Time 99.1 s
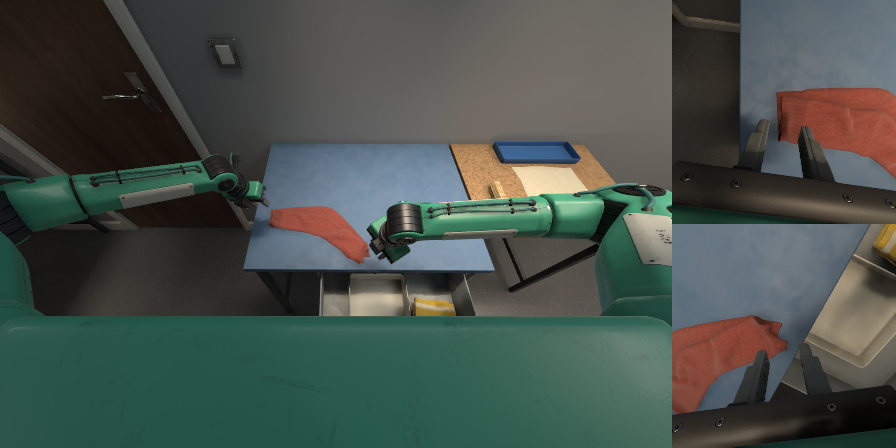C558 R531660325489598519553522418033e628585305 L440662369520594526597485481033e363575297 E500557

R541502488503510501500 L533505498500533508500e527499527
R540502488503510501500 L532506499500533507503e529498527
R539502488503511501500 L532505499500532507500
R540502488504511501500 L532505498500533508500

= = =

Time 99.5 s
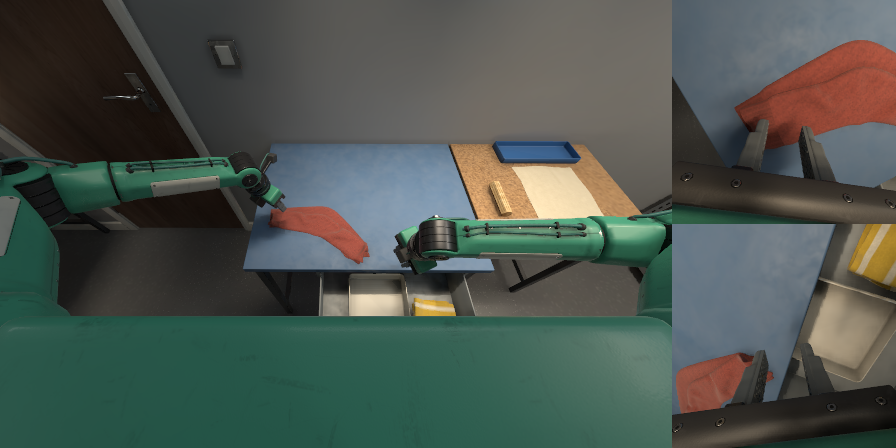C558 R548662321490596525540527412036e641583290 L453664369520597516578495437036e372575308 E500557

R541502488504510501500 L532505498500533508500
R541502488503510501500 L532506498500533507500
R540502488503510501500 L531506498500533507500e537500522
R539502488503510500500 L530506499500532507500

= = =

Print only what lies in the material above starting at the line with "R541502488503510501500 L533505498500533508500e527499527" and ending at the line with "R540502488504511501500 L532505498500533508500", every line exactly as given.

R541502488503510501500 L533505498500533508500e527499527
R540502488503510501500 L532506499500533507503e529498527
R539502488503511501500 L532505499500532507500
R540502488504511501500 L532505498500533508500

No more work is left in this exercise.